In 2000, Congress made the visa portable so that workers would not feel
trapped in their jobs. But that only solved part of the problem. Jim
Mills, an immigration attorney in Brick, N.J., said most of the H-1B
cases he handles deal with an employer's failure to pay H-1B workers
during down periods or not at all. Unlike a U.S. worker, if an H-1B is
laid off, the employer has to either keep paying his or her salary or
cancel the visa, he said.

"It's in their best interest to not pay these people and have them sit
around. Very often, they get the worker to sign a request for vacation
to get around the law," Mills said.

But making the visa portable allows foreign workers to hop from job to
job, putting them in direct competition with U.S. workers, which
defeats the purpose of the program, Gildea said.

"Before, if they lost their job, they were supposed to go home," he
added.

Technically, they are still supposed to go home but none of the three
federal agencies involved in the H-1B visa approval process enforce
this part of the statute, government officials said.
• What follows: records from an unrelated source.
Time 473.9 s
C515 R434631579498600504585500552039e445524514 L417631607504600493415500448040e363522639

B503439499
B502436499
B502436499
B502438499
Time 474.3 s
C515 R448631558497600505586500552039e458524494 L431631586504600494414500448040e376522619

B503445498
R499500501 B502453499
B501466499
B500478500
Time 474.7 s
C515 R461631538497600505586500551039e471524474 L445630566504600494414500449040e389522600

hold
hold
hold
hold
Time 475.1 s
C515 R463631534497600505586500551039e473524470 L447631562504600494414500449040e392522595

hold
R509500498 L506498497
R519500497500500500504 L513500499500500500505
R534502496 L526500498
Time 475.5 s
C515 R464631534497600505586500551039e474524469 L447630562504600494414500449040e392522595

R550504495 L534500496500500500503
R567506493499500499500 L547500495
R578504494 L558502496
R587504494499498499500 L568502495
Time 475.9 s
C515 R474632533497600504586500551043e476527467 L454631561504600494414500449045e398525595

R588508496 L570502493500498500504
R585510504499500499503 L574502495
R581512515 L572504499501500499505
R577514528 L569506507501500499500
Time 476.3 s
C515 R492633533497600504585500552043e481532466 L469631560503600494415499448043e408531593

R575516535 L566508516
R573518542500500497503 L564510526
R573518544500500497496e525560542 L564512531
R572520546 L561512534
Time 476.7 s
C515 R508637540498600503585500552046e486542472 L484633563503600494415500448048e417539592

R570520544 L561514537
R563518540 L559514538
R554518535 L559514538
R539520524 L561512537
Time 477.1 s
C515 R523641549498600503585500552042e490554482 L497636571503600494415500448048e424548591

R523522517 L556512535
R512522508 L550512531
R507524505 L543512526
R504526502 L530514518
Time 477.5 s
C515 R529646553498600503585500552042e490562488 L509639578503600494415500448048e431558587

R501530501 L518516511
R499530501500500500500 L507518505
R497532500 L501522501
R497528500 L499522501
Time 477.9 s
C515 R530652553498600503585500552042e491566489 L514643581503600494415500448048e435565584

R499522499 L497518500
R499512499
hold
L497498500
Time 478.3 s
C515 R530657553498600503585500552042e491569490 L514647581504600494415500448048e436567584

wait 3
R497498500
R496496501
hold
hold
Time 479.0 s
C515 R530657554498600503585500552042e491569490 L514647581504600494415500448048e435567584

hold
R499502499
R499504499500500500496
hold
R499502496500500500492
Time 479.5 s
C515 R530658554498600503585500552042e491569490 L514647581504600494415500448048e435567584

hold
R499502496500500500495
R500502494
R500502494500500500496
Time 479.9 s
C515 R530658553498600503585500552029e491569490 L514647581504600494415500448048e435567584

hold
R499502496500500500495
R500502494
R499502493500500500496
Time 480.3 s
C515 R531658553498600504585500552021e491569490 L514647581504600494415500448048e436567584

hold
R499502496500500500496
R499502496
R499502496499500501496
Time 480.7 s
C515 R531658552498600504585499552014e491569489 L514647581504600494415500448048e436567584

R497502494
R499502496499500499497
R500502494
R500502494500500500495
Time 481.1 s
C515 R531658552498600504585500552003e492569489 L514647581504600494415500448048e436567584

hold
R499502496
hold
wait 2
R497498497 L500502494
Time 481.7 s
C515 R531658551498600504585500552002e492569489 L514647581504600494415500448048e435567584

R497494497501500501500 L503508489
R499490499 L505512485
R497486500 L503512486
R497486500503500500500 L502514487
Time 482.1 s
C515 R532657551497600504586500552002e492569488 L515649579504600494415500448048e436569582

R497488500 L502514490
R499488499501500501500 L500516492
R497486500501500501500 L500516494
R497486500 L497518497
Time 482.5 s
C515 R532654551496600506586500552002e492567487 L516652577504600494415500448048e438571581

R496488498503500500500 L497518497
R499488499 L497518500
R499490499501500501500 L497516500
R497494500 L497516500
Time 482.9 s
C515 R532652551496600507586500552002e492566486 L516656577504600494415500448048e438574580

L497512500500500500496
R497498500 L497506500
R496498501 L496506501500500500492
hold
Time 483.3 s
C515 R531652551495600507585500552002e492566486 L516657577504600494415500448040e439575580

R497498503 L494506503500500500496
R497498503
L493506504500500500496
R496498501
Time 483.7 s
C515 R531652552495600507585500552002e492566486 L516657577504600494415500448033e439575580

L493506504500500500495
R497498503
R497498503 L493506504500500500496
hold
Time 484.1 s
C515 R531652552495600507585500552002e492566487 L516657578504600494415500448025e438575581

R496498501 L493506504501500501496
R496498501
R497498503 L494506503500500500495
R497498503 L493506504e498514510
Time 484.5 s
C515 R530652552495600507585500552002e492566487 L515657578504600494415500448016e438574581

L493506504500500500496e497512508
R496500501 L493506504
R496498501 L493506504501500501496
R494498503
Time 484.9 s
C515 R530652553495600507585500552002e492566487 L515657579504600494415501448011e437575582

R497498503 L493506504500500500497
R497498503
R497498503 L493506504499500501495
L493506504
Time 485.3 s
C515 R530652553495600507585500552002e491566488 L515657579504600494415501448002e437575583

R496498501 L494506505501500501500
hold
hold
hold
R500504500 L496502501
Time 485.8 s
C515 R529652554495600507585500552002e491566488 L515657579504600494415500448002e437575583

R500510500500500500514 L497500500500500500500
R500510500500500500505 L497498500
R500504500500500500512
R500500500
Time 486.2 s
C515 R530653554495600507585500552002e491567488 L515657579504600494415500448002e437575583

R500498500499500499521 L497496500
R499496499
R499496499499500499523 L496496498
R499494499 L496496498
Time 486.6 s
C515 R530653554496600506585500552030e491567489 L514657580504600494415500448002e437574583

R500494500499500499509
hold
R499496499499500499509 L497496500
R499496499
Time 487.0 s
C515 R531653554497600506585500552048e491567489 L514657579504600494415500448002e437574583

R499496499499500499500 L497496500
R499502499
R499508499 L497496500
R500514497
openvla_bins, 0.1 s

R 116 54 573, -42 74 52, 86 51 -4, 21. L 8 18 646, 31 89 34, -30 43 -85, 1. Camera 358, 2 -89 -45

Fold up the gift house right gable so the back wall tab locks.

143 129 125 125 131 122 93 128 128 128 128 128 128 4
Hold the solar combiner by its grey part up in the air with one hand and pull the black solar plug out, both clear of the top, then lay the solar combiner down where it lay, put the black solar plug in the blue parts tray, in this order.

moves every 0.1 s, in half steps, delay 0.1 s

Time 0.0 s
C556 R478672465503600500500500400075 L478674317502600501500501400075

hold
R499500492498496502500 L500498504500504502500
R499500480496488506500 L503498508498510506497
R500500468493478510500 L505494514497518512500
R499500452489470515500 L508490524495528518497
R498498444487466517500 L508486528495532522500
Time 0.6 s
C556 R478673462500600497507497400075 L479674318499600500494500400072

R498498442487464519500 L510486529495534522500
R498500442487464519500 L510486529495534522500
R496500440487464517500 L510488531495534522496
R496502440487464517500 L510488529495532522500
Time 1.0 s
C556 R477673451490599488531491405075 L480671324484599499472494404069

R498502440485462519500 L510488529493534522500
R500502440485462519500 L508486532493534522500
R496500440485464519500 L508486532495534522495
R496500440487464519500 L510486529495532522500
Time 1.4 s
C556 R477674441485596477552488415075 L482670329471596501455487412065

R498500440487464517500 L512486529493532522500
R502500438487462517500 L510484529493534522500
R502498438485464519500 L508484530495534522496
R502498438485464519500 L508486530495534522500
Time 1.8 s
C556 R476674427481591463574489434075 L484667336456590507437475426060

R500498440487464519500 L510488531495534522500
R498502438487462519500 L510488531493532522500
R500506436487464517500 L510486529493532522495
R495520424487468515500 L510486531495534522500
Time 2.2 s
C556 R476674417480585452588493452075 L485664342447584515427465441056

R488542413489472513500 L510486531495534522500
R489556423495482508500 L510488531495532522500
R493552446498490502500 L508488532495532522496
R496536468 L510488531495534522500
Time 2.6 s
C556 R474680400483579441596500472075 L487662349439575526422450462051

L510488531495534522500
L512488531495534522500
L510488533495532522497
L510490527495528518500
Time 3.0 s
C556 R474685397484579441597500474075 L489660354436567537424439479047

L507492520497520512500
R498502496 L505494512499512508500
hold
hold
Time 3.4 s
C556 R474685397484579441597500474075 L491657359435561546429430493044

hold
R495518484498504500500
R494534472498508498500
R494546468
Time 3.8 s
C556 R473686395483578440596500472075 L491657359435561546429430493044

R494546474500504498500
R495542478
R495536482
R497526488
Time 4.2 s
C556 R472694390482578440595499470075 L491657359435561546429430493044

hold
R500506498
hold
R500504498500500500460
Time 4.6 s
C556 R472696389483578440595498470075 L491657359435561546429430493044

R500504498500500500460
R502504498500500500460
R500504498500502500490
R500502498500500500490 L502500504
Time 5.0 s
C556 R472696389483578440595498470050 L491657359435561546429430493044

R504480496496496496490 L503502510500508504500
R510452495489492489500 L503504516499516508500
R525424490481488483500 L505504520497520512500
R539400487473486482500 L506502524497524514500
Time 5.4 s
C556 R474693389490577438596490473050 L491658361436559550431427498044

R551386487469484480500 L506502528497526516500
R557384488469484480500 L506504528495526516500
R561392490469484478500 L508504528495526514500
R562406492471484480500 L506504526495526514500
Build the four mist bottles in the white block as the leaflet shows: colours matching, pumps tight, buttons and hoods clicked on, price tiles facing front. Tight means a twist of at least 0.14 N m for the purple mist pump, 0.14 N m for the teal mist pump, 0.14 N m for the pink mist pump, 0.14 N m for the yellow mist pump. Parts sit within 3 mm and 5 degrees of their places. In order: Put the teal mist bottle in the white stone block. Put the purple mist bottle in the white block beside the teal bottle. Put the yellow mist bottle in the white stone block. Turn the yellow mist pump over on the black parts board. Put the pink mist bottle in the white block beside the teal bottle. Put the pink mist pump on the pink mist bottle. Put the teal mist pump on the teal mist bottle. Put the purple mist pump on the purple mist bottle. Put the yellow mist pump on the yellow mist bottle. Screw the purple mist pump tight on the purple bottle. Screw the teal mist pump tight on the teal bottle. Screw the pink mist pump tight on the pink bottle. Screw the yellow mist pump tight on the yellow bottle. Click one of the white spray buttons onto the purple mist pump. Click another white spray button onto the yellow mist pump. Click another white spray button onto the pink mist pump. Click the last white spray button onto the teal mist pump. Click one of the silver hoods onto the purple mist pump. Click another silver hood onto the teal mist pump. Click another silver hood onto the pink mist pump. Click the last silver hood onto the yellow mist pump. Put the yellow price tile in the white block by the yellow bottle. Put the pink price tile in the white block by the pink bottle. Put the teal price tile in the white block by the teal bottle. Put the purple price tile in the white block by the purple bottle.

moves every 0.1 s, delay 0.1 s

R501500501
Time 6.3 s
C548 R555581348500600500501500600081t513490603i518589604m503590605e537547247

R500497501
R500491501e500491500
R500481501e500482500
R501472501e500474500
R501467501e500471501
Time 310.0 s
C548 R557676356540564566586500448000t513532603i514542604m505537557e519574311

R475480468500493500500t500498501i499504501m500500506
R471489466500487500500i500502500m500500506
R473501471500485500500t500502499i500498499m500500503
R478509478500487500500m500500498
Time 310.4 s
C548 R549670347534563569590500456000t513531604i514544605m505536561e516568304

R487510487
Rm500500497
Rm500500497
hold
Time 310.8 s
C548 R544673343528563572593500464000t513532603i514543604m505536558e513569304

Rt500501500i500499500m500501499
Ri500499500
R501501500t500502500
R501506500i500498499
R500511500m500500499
The Labor
Department does investigate complaints by foreign workers against their
employers and awarded back wages to 580 workers last year totaling more
than $4.2 million, according to labor statistics.

Of course, tech workers on H-1Bs are being laid off, too. Tim Tsyganko
of the Ukraine remained in the U.S. illegally for more than two months
after being laid off as a network engineer in Dracut, Mass., late
January. He and his wife, Eugenia, are returning to Europe after two
years. He leaves behind his dreams of citizenship and a 15-year-old son
from a previous marriage.

"My money is almost gone. So I can't afford to stay here anymore," said
Tsyganko, who felt he was paid well and loved his job. "I really doubt
I can see (my son) in the future."

In the end, the problem U.S. workers have with the H-1B visa might take
care of itself.

"In India, the job market is better than it is over here," Devarakonda
said. "Many of them are choosing to go back."